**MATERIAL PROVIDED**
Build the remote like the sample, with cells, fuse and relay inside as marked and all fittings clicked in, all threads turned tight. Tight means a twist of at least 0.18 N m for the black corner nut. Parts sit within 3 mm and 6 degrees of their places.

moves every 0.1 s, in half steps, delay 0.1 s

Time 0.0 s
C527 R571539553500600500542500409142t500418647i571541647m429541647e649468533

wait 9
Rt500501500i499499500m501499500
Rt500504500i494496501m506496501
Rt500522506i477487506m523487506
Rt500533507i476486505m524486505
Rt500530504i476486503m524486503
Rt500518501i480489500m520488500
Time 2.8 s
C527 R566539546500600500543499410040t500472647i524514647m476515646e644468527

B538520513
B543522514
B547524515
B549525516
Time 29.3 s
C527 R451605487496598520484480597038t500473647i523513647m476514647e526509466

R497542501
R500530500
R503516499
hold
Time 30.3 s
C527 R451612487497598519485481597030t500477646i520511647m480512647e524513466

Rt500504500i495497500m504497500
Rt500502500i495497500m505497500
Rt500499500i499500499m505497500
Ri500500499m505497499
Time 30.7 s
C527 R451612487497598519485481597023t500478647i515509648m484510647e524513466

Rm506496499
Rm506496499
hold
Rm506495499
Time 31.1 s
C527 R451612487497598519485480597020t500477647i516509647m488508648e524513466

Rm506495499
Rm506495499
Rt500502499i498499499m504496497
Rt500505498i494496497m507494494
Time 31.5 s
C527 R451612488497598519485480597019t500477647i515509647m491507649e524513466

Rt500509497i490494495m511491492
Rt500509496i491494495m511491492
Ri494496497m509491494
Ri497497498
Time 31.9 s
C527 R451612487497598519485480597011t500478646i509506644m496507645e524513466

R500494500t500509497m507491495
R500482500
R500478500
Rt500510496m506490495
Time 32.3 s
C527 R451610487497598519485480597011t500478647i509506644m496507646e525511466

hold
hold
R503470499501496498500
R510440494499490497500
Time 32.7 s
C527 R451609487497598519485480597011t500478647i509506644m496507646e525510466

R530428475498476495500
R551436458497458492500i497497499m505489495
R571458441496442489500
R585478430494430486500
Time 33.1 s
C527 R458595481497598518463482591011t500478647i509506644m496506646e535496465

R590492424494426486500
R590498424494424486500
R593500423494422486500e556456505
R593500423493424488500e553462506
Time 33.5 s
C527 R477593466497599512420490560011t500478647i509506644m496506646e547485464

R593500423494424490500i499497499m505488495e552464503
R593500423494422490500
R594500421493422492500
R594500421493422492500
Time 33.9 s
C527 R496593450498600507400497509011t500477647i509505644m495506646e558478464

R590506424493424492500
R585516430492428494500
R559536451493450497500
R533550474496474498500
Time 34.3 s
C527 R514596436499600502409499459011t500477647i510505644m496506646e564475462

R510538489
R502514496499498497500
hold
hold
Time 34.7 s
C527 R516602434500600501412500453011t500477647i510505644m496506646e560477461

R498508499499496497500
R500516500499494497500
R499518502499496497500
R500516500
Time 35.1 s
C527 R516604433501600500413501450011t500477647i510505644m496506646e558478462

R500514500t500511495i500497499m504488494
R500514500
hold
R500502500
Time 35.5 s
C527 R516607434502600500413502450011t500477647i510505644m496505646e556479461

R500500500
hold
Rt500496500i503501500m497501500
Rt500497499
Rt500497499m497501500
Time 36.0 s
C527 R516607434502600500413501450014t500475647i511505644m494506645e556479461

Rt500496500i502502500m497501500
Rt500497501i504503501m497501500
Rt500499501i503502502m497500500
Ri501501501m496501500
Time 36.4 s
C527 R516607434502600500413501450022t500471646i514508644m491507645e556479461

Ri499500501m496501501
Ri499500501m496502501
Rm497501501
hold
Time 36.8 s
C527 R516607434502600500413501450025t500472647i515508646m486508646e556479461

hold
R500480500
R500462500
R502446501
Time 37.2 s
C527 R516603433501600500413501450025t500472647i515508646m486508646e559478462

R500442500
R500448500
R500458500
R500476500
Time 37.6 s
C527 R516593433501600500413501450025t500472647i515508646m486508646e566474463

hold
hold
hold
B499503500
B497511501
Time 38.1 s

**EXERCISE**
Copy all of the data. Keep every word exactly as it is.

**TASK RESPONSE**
Build the remote like the sample, with cells, fuse and relay inside as marked and all fittings clicked in, all threads turned tight. Tight means a twist of at least 0.18 N m for the black corner nut. Parts sit within 3 mm and 6 degrees of their places.

moves every 0.1 s, in half steps, delay 0.1 s

Time 0.0 s
C527 R571539553500600500542500409142t500418647i571541647m429541647e649468533

wait 9
Rt500501500i499499500m501499500
Rt500504500i494496501m506496501
Rt500522506i477487506m523487506
Rt500533507i476486505m524486505
Rt500530504i476486503m524486503
Rt500518501i480489500m520488500
Time 2.8 s
C527 R566539546500600500543499410040t500472647i524514647m476515646e644468527

B538520513
B543522514
B547524515
B549525516
Time 29.3 s
C527 R451605487496598520484480597038t500473647i523513647m476514647e526509466

R497542501
R500530500
R503516499
hold
Time 30.3 s
C527 R451612487497598519485481597030t500477646i520511647m480512647e524513466

Rt500504500i495497500m504497500
Rt500502500i495497500m505497500
Rt500499500i499500499m505497500
Ri500500499m505497499
Time 30.7 s
C527 R451612487497598519485481597023t500478647i515509648m484510647e524513466

Rm506496499
Rm506496499
hold
Rm506495499
Time 31.1 s
C527 R451612487497598519485480597020t500477647i516509647m488508648e524513466

Rm506495499
Rm506495499
Rt500502499i498499499m504496497
Rt500505498i494496497m507494494
Time 31.5 s
C527 R451612488497598519485480597019t500477647i515509647m491507649e524513466

Rt500509497i490494495m511491492
Rt500509496i491494495m511491492
Ri494496497m509491494
Ri497497498
Time 31.9 s
C527 R451612487497598519485480597011t500478646i509506644m496507645e524513466

R500494500t500509497m507491495
R500482500
R500478500
Rt500510496m506490495
Time 32.3 s
C527 R451610487497598519485480597011t500478647i509506644m496507646e525511466

hold
hold
R503470499501496498500
R510440494499490497500
Time 32.7 s
C527 R451609487497598519485480597011t500478647i509506644m496507646e525510466

R530428475498476495500
R551436458497458492500i497497499m505489495
R571458441496442489500
R585478430494430486500
Time 33.1 s
C527 R458595481497598518463482591011t500478647i509506644m496506646e535496465

R590492424494426486500
R590498424494424486500
R593500423494422486500e556456505
R593500423493424488500e553462506
Time 33.5 s
C527 R477593466497599512420490560011t500478647i509506644m496506646e547485464

R593500423494424490500i499497499m505488495e552464503
R593500423494422490500
R594500421493422492500
R594500421493422492500
Time 33.9 s
C527 R496593450498600507400497509011t500477647i509505644m495506646e558478464

R590506424493424492500
R585516430492428494500
R559536451493450497500
R533550474496474498500
Time 34.3 s
C527 R514596436499600502409499459011t500477647i510505644m496506646e564475462

R510538489
R502514496499498497500
hold
hold
Time 34.7 s
C527 R516602434500600501412500453011t500477647i510505644m496506646e560477461

R498508499499496497500
R500516500499494497500
R499518502499496497500
R500516500
Time 35.1 s
C527 R516604433501600500413501450011t500477647i510505644m496506646e558478462

R500514500t500511495i500497499m504488494
R500514500
hold
R500502500
Time 35.5 s
C527 R516607434502600500413502450011t500477647i510505644m496505646e556479461

R500500500
hold
Rt500496500i503501500m497501500
Rt500497499
Rt500497499m497501500
Time 36.0 s
C527 R516607434502600500413501450014t500475647i511505644m494506645e556479461

Rt500496500i502502500m497501500
Rt500497501i504503501m497501500
Rt500499501i503502502m497500500
Ri501501501m496501500
Time 36.4 s
C527 R516607434502600500413501450022t500471646i514508644m491507645e556479461

Ri499500501m496501501
Ri499500501m496502501
Rm497501501
hold
Time 36.8 s
C527 R516607434502600500413501450025t500472647i515508646m486508646e556479461

hold
R500480500
R500462500
R502446501
Time 37.2 s
C527 R516603433501600500413501450025t500472647i515508646m486508646e559478462

R500442500
R500448500
R500458500
R500476500
Time 37.6 s
C527 R516593433501600500413501450025t500472647i515508646m486508646e566474463

hold
hold
hold
B499503500
B497511501
Time 38.1 s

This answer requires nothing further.